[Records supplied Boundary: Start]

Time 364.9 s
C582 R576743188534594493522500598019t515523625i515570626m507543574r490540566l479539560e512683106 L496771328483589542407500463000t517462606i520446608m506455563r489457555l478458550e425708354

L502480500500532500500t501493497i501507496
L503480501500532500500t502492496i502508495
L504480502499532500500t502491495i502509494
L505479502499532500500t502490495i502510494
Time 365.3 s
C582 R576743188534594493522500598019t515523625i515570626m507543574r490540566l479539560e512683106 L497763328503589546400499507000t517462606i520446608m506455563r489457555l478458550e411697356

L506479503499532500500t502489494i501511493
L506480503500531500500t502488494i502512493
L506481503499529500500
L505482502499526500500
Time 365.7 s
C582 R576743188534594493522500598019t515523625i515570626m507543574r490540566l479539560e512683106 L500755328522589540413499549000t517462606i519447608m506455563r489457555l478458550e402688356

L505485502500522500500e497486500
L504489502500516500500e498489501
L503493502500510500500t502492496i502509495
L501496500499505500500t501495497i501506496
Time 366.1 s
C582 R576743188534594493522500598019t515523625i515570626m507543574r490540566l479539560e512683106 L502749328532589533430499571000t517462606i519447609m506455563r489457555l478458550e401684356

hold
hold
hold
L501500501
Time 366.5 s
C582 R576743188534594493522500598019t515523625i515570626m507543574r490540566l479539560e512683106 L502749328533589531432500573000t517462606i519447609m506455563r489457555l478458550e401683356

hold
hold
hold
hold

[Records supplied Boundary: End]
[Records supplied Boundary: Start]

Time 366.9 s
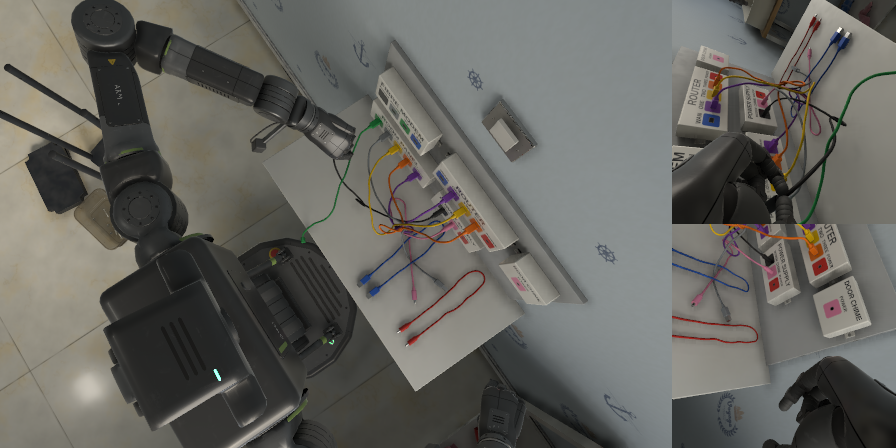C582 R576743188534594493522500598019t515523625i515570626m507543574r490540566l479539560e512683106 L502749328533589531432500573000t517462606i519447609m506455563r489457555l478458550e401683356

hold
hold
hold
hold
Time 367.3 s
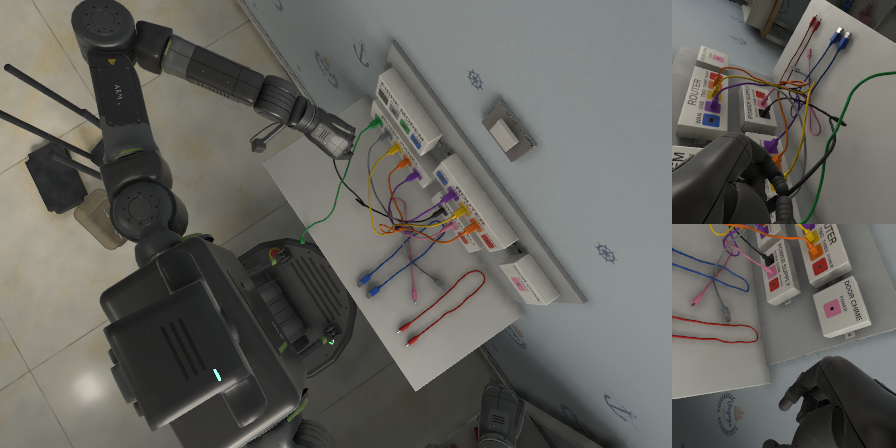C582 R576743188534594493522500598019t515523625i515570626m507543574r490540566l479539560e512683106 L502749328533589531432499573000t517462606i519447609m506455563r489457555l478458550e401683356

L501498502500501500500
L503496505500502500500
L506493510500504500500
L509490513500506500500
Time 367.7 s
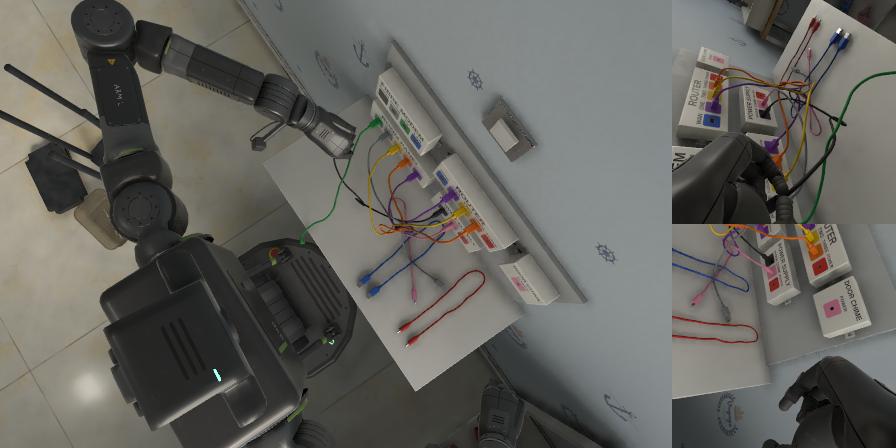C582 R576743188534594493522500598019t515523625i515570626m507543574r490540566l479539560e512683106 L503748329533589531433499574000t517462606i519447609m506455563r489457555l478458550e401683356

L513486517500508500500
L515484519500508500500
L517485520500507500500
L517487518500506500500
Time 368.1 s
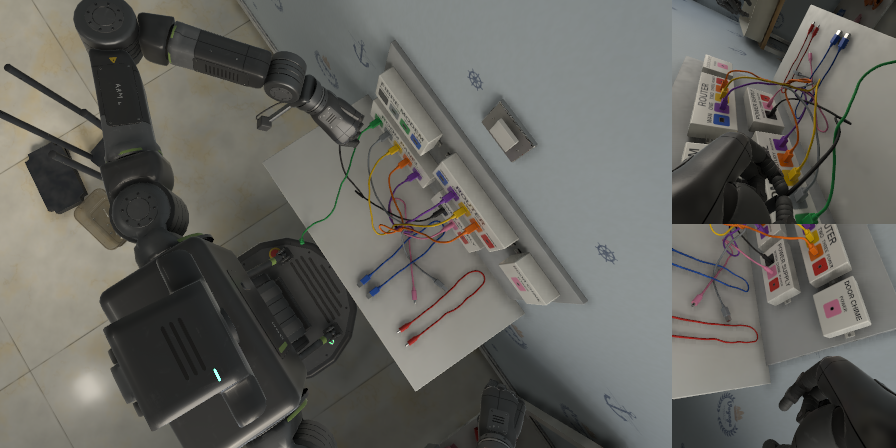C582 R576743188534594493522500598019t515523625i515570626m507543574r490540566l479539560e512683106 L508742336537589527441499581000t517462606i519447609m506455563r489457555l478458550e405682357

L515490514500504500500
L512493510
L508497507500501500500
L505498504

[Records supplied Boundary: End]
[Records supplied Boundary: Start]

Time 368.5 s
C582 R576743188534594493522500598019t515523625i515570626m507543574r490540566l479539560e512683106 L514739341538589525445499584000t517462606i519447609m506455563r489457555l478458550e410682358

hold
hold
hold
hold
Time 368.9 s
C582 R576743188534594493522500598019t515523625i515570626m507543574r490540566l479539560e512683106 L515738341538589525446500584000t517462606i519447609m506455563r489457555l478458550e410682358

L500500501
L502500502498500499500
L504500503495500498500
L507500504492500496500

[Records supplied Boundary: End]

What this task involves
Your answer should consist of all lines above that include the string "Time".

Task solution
Time 364.9 s
Time 365.3 s
Time 365.7 s
Time 366.1 s
Time 366.5 s
Time 366.9 s
Time 367.3 s
Time 367.7 s
Time 368.1 s
Time 368.5 s
Time 368.9 s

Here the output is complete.